Claude Semal, le 21 octobre 2022.

(1) Parlant de la “planète rouge”, c’est à dire de Mars, Daniel fit en scène un joli lapsus : “…coloniser la planète Marx” ;-). A lire de Daniel Tanuro : “L’impossible capitalisme vert” (La Découverte, 2010) et “Trop tard pour être pessimiste, écosocialisme ou effondrement” (Textuel, 2020).
(2) Le débat était modéré par Sofia Cotsaglou (RTBF)
(3) Paul Magnette, “La Vie Large, manifeste éco-socialiste” (La Découverte, 2022)
(4) Avant de causer “planification”, Magnette avait pondu un bouquin sur la “panification” : “Le Chant du Pain” (2019, La Renaissance du Livre”).
(5) Au cours du débat, D. Tanuro a estimé que les “dix points” proposés par Magnette “n’étaient pas à la hauteur du livre“. Je suis moins sévère que lui.
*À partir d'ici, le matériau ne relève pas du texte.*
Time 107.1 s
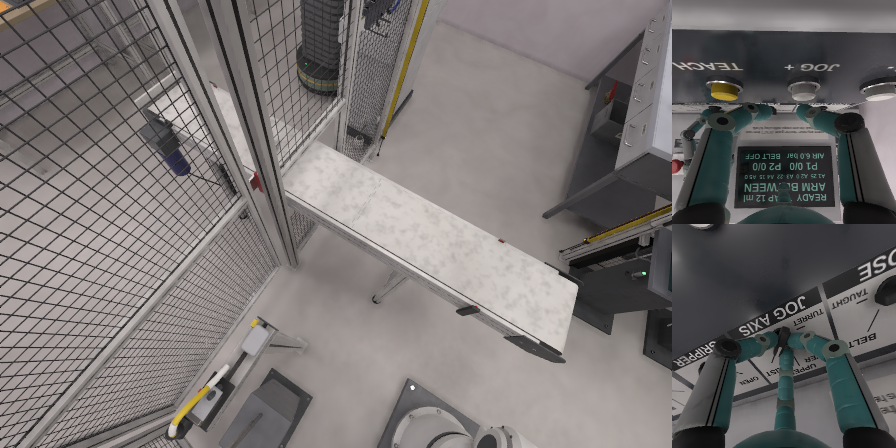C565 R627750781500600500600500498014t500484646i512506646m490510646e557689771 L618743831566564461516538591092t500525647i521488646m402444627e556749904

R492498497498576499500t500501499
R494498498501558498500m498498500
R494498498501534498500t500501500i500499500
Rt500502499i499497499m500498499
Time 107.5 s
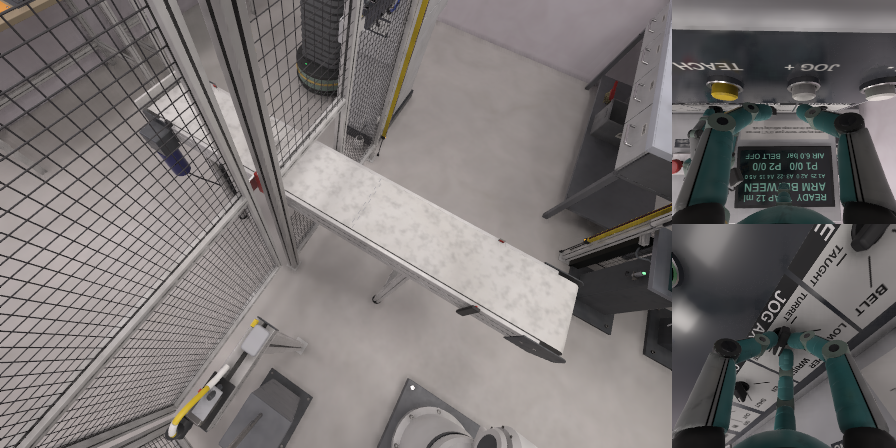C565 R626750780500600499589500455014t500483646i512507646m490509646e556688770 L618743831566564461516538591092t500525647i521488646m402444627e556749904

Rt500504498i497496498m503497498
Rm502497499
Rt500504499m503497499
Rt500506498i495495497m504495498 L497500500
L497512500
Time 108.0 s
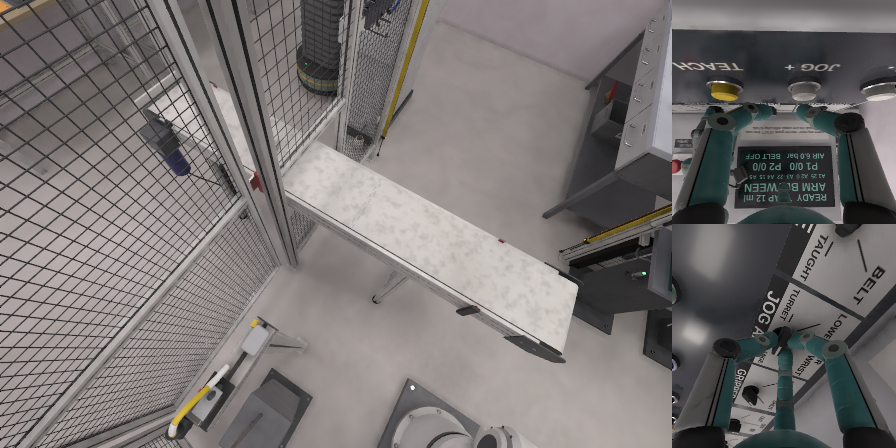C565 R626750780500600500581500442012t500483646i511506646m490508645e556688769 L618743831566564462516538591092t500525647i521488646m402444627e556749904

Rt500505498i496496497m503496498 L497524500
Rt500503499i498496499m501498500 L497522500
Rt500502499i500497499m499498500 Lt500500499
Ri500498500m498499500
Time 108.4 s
Ce n’est pas le “programme” de transition de Trotski, mais c’est déjà, me semble-t-il, l’esquisse d’un vrai programme de rupture.
(6) https://www.ps.be/discours-paul-magnette-25-septembre-2022-congres-parti-socialiste-ulb

3 Commentaires
  • Jean Deroubaix
    Publié à 19:00h, 29 octobre

    Quelle naïveté d’encore accordé le moindre crédit à un Paul Magnette qui passe allègrement d’une position de “gauche” à l’accord avec des politiques libérales au pire sens du terme; Un Paul Magnette qui met ses “espoirs” dans l’UE, c’est-à-dire dans l’organe le plus pur du capitalisme, l’agent et le porte-parole des actionnaires.
    Paul Magnette n’a en vue que ses carrières universitaires et politiques. Son seul talent est celui du sophiste au pire sens de ce mot, d’embrouiller d’idées.

  • Guy Leboutte
    Publié à 12:34h, 29 octobre

    “En même temps”, Magnette déclare à L’echo:: “La Vivaldi a été conçue pour durer 10 ans” .
    https://www.lecho.be/economie-politique/belgique/federal/paul-magnette-president-du-ps-la-vivaldi-a-ete-concue-pour-durer-10-ans/10424032.html

    • Semal
      Publié à 17:23h, 29 octobre

      J’ai vu ça. C’est insupportable. Tant que les socio-démocrates n’articuleront pas un projet, une stratégie, avec des pratiques, des tactiques et des alliances concrètes, ils colporteront la pire image de la politique … et d’eux-mêmes.

  • Marc Jacquemain
    Publié à 17:42h, 22 octobre

    Même Elio di Rupo, dans les moments où le PS était en difficulté, a pu prendre une “attitude” de gauche. Je le revois encore en pull a col roulé (rouge) débattre devant une salle pleine, à la maison du peuple de Saint Gilles (si mes souvenirs sont bons) entre une députée de “Die Linke” et un député européen Ecolo. Mais pour passer du discours à la pratique, il faut un changement complet d’imaginaire, ce qui est totalement étranger aux pratiques, routines et au savoir-faire du PS “mainstream”. (cela se passait au début des années 2000 et rien n’a changé en 20 ans). On verra comment ce discours va se traduire en pratique, mais ne faisons pas la fine bouche : la recension était intéressante, je vais lire le livre.